AAVE token dropped ~10–13% amid fears of losses and broader contagion. No direct compromise of Aave’s contracts, but the event shows how external collateral failures can cascade. Cross-chain bridge vulnerabilities are back in focus. The exploit reportedly involved a misconfiguration or single-verifier issue in LayerZero’s OFT. This highlights catastrophic failure modes in default bridge configurations and composability risks.
Liquid restaking (LRTs) like rsETH face renewed scrutiny. Assumptions that these tokens are blue-chip collateral widely used on Aave for yield loops have been challenged. Protocols will likely tighten risk parameters for restaked assets, potentially reducing TVL and yields across EigenLayer participants. This is the largest single DeFi exploit of 2026 so far, surpassing or rivaling Drift Protocol’s $285M incident earlier in April.
Combined with other hacks, Q1/Q2 2026 has seen heavy losses; $600M+ in recent weeks, eroding confidence. ETH dipped ~3–4%; Polymarket odds on ETH price targets shifted lower as traders reassess DeFi exposure. Restaking sector sentiment is hit hard.

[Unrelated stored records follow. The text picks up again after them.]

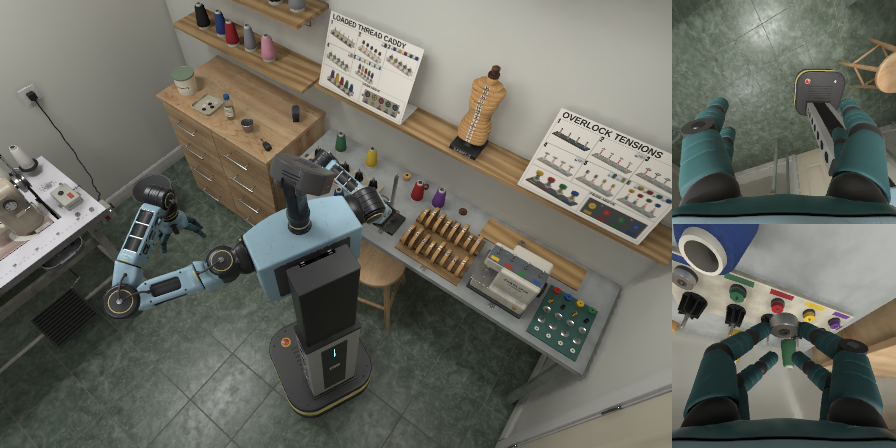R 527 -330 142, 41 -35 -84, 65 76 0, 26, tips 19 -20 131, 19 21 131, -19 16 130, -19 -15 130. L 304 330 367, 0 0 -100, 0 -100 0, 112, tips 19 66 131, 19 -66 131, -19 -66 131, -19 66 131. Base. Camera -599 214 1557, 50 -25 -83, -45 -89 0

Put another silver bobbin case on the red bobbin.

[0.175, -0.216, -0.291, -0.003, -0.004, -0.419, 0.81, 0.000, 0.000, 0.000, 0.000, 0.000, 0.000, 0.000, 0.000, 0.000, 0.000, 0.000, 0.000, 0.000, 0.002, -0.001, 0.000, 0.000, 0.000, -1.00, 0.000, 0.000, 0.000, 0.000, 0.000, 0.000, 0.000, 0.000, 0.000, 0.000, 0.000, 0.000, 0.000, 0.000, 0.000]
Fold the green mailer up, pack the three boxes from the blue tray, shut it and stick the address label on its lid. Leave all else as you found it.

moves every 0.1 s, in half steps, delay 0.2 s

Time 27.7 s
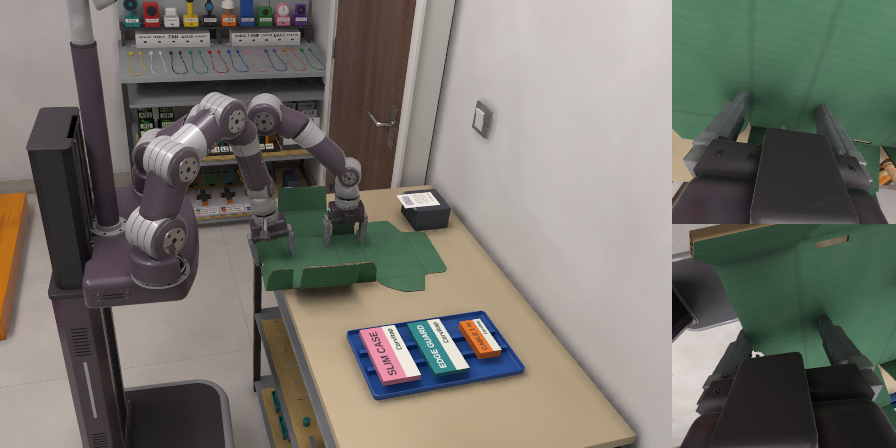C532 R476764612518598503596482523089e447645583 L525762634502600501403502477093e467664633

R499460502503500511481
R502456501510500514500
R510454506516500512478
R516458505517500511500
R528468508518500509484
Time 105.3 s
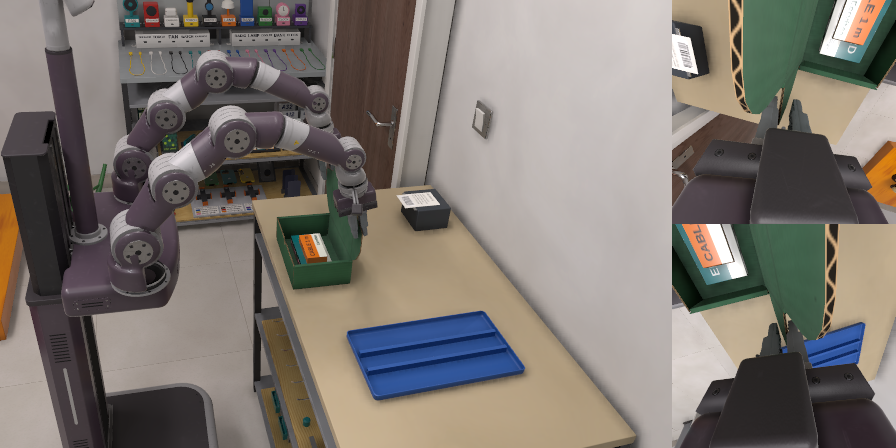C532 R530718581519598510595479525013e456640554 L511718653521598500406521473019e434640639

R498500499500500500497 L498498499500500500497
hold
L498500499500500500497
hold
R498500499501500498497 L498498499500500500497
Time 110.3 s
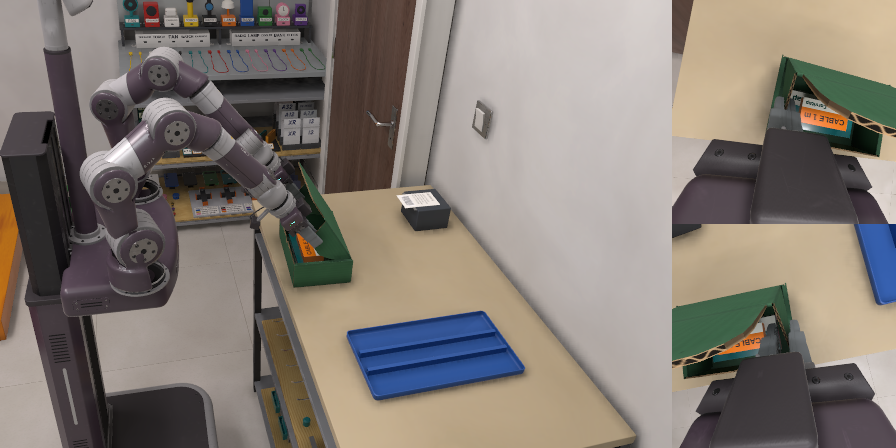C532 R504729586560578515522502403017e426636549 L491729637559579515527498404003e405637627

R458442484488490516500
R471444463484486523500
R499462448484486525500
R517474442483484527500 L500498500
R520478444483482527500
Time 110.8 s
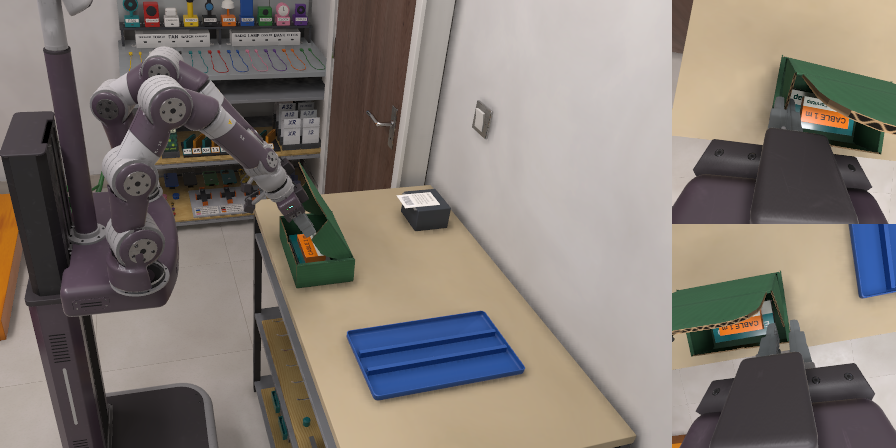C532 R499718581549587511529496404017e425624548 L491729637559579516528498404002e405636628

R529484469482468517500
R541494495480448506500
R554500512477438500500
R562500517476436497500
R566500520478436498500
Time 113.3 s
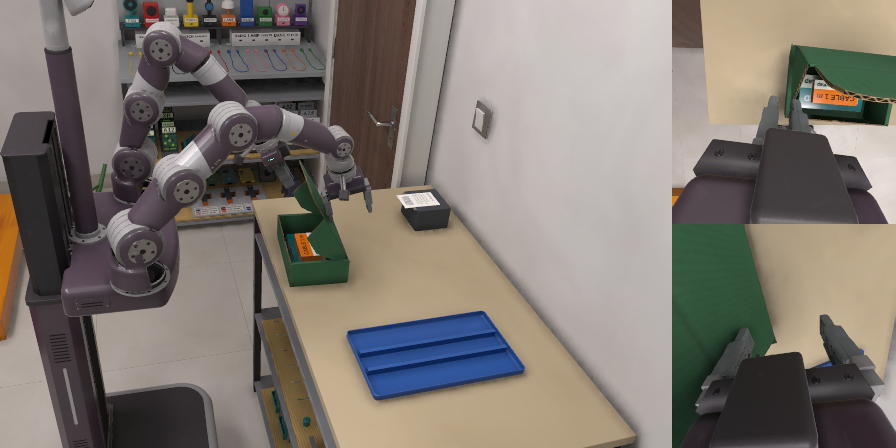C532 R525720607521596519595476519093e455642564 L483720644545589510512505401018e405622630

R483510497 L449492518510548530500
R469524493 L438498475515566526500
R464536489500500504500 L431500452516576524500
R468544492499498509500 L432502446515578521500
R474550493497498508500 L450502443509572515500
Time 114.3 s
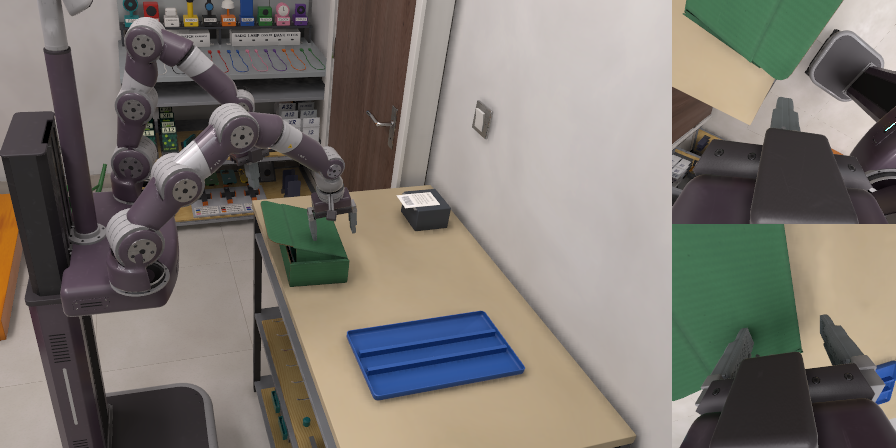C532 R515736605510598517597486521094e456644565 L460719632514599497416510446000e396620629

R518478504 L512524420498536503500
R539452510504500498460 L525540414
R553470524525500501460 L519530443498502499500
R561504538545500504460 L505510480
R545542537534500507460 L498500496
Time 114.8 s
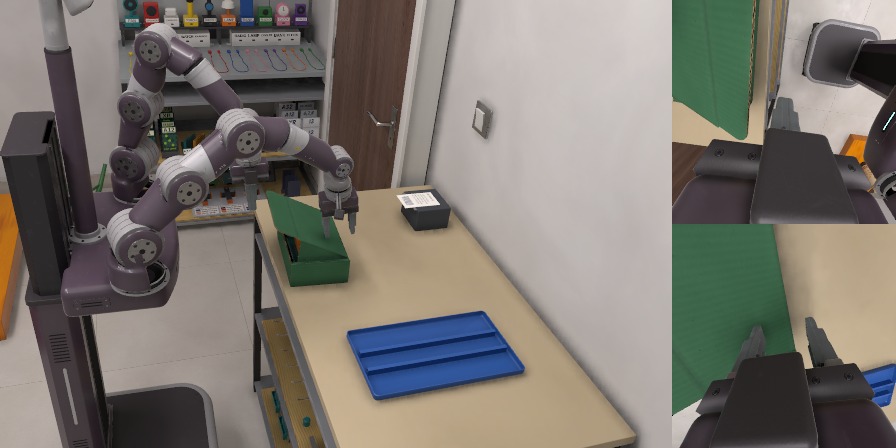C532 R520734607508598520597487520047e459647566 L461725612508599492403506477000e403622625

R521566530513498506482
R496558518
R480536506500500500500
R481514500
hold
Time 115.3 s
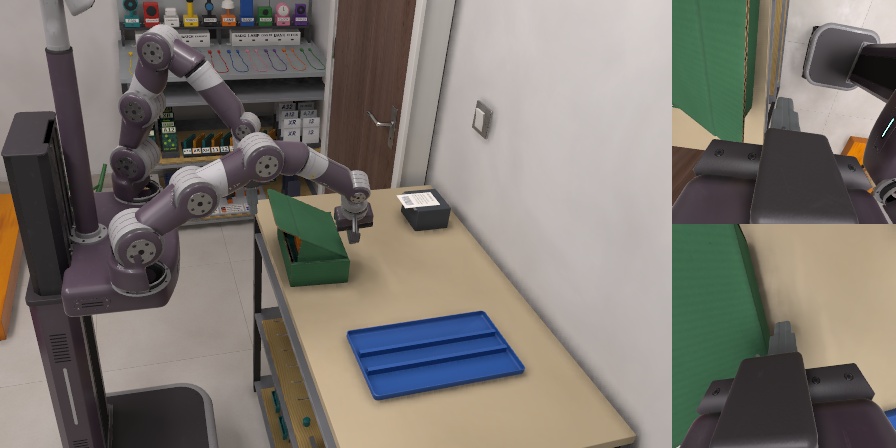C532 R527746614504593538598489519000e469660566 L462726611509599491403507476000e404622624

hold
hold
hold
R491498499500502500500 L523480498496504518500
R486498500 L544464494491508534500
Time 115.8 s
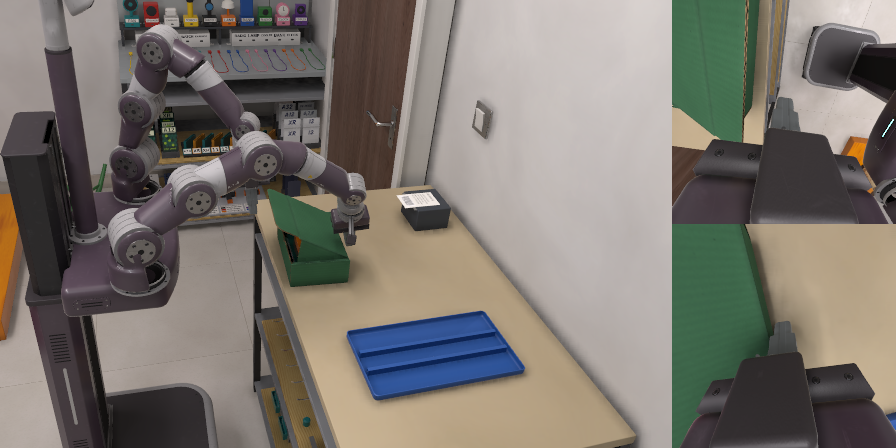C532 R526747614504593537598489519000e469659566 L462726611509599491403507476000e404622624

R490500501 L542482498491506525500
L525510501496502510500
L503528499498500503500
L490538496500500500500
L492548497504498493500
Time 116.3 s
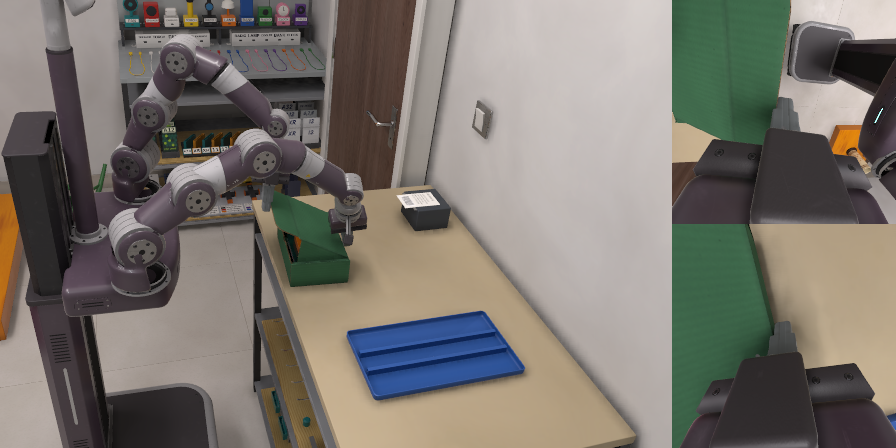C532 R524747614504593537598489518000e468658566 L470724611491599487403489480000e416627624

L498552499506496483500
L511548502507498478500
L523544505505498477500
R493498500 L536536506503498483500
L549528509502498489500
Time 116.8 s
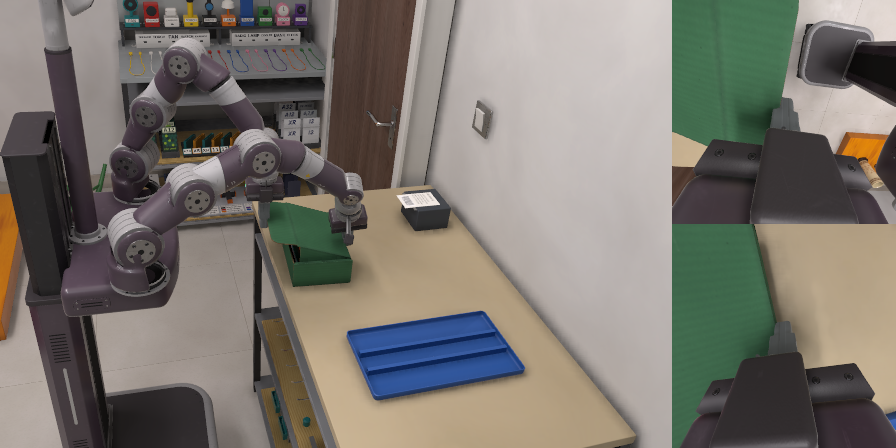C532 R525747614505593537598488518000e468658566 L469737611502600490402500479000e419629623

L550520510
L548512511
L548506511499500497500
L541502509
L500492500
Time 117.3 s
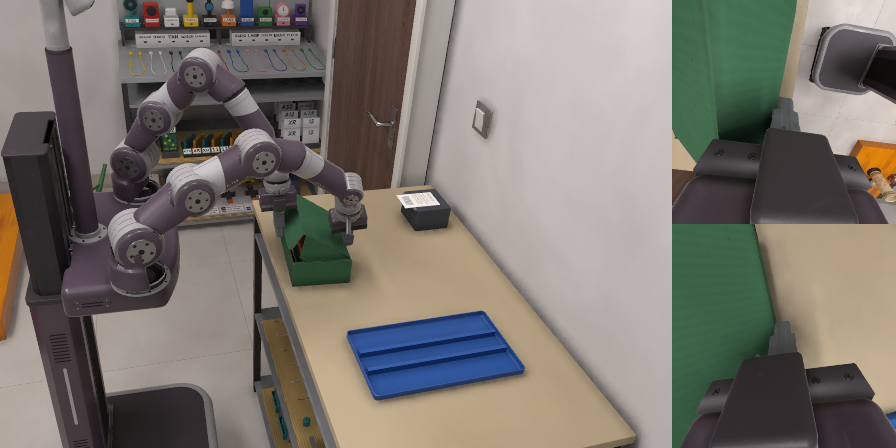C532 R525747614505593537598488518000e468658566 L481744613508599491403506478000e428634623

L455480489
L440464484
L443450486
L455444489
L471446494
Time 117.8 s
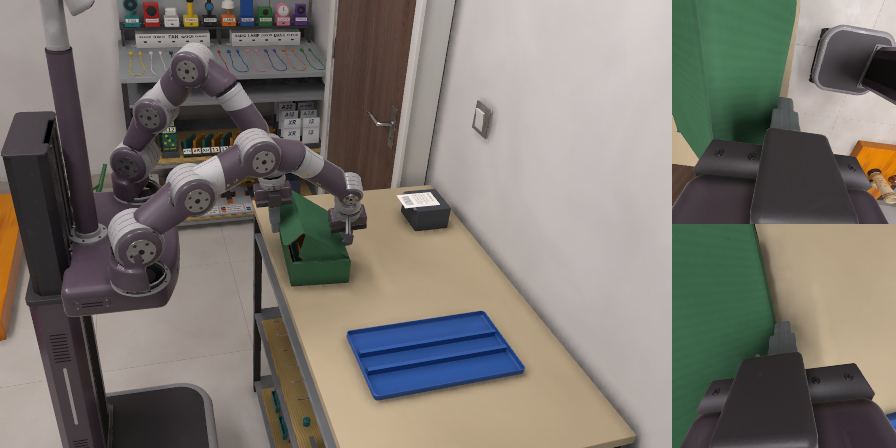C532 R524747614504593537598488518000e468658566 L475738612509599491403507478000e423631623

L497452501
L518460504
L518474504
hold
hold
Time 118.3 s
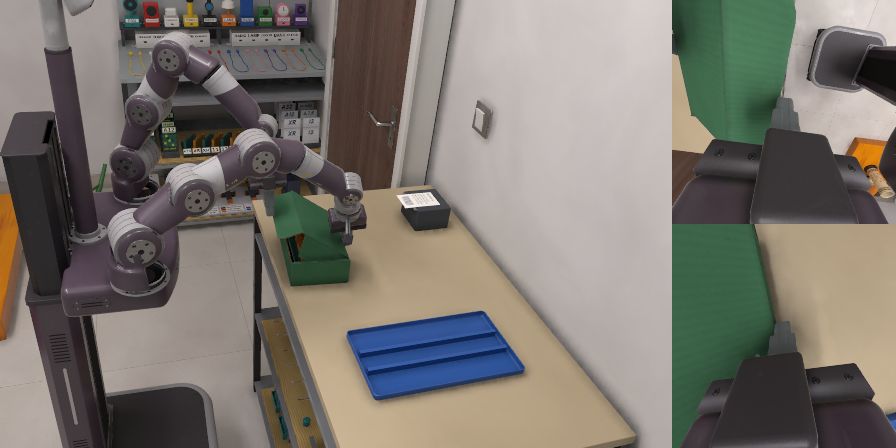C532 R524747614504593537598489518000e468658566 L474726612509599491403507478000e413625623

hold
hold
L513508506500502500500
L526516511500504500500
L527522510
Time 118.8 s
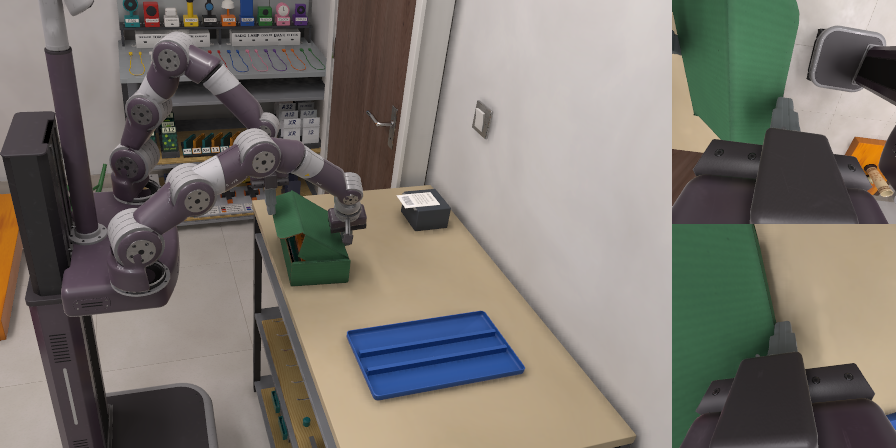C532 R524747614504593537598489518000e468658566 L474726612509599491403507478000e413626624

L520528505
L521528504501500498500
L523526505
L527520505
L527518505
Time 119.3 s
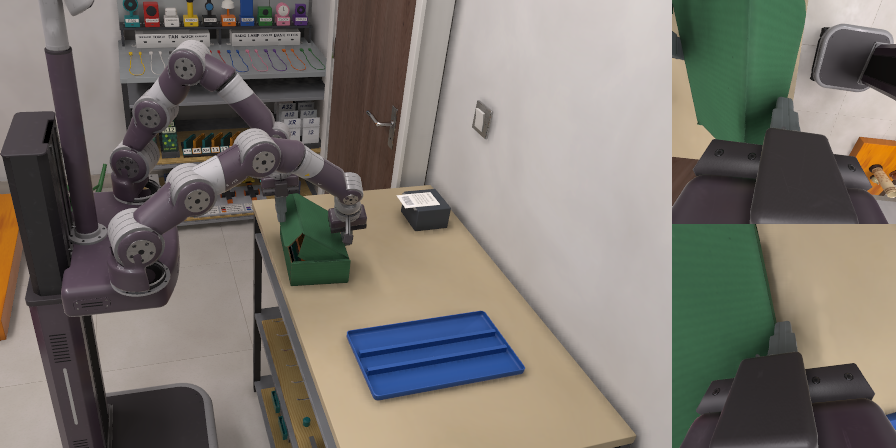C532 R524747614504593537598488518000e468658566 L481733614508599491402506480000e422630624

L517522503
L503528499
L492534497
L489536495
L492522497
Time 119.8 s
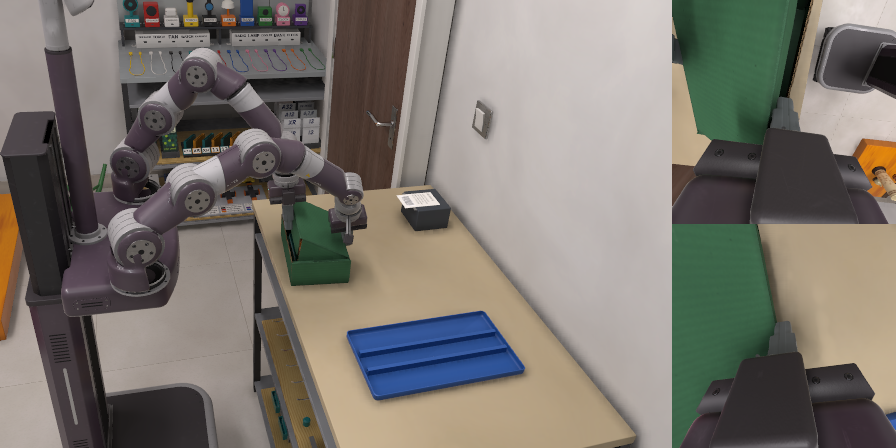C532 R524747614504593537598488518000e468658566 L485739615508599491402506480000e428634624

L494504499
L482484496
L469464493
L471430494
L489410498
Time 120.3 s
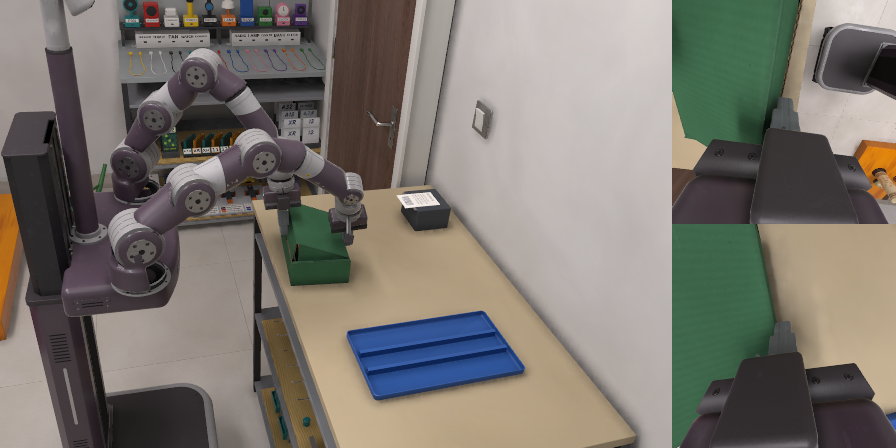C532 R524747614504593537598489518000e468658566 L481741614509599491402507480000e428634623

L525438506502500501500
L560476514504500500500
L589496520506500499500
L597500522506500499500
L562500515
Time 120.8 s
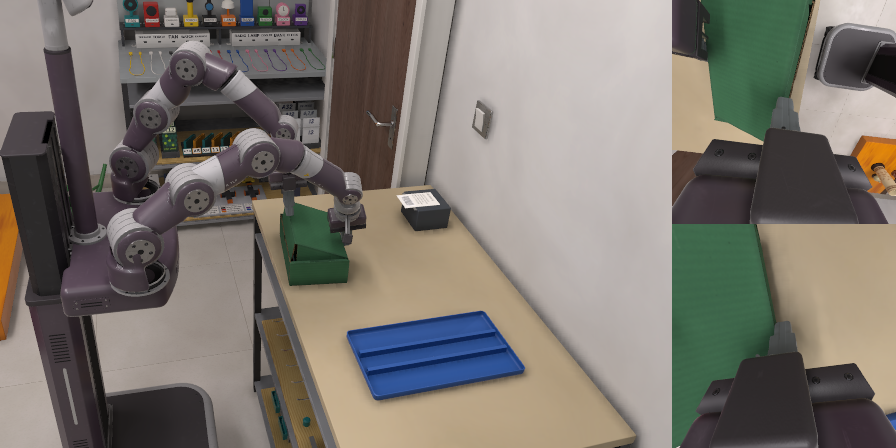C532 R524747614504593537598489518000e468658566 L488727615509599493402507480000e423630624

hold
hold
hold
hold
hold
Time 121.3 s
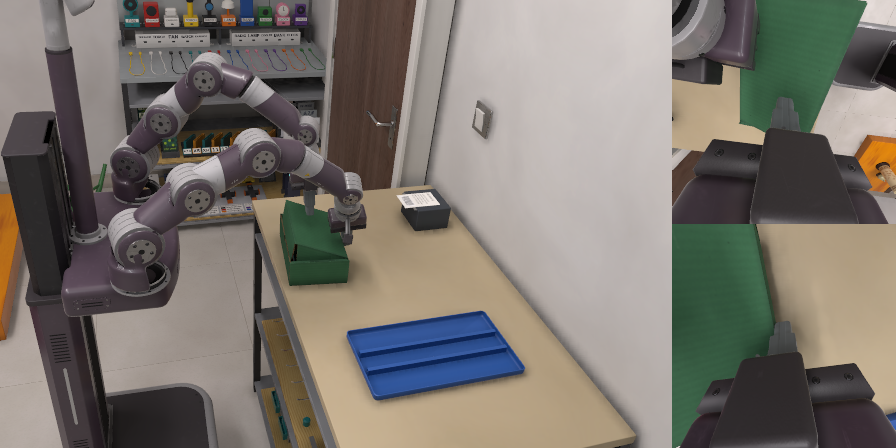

Expect audits/reviews of LayerZero integrations, multi-verifier requirements for bridges, and stricter collateral onboarding in lending protocols. AI tools are noted as lowering barriers for sophisticated attacks.
This is a painful reminder of interconnected risks in DeFi — one bridge flaw can ripple through lending, restaking, and multiple chains. Short-term: volatility, frozen positions, and potential small losses for some suppliers. Long-term: likely leads to more conservative risk management and improved bridge standards.
If you hold rsETH, have exposure to Aave WETH pools, or use any Kelp-related bridges, check your positions and follow official updates from Kelp DAO and the affected protocols. On-chain sleuths like ZachXBT were among the first to flag it.